A veces, al leer las palabras de Rousseau, siento un pequeño escalofrío en mis plumas. Decir que el hombre nace libre pero se encuentra encadenado en todas partes suena muy fuerte, casi pesado. Para mí, esta frase no se trata solo de grandes leyes o de la política de los países, sino de esas pequeñas cadenas invisibles que nosotros mismos permitimos que nos aten. Son esos miedos, las expectativas de los demás o la necesidad de encajar en un molde que nos quita la esencia de lo que realmente somos desde el principio.
En nuestra vida diaria, esas cadenas suelen disfrazarse de rutina o de compromisos que aceptamos sin cuestionar. Nos despertamos, cumplimos con lo que se espera de nosotros y seguimos un guion escrito por otros, olvidando que nuestra verdadera naturaleza es la de explorar y ser auténticos. Es muy fácil perderse en la búsqueda de aprobación y terminar viviendo una vida que se siente como una jaula de oro, bonita por fuera pero restrictiva por dentro.

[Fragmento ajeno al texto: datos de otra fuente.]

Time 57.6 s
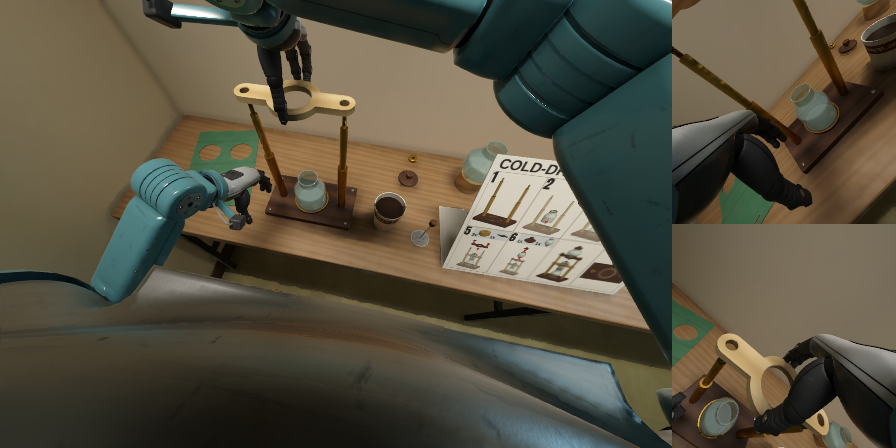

Recuerdo una vez que ayudé a una amiga que se sentía completamente agotada. Tenía el trabajo perfecto, una casa hermosa y una vida que todos envidiaban, pero se sentía atrapada. Me decía que cada decisión que tomaba no era por deseo propio, sino por el miedo a decepcionar a su familia. Estaba encadenada a una imagen de éxito que no le pertenecía. Fue un proceso largo, pero ver cómo empezó a soltar esas expectativas y a recuperar su propia voz fue como ver a un pajarito aprender a volar de nuevo tras mucho tiempo en una jaula.
Reconocer nuestras cadenas es el primer paso para empezar a romperlas. No se trata de rebelarse contra todo de forma caótica, sino de identificar qué partes de nuestra vida ya no resuenan con nuestra libertad interior. A veces, la libertad comienza con un pequeño suspiro de alivio cuando decidimos decir 'no' a algo que nos asfixia.
Hoy te invito a que cierres los ojos un momento y te preguntes con mucha ternura: ¿qué pequeña cadena puedo empezar a desatar hoy mismo? No necesitas romper todo de golpe, solo busca un pequeño espacio donde puedas volver a ser tú, sin condiciones.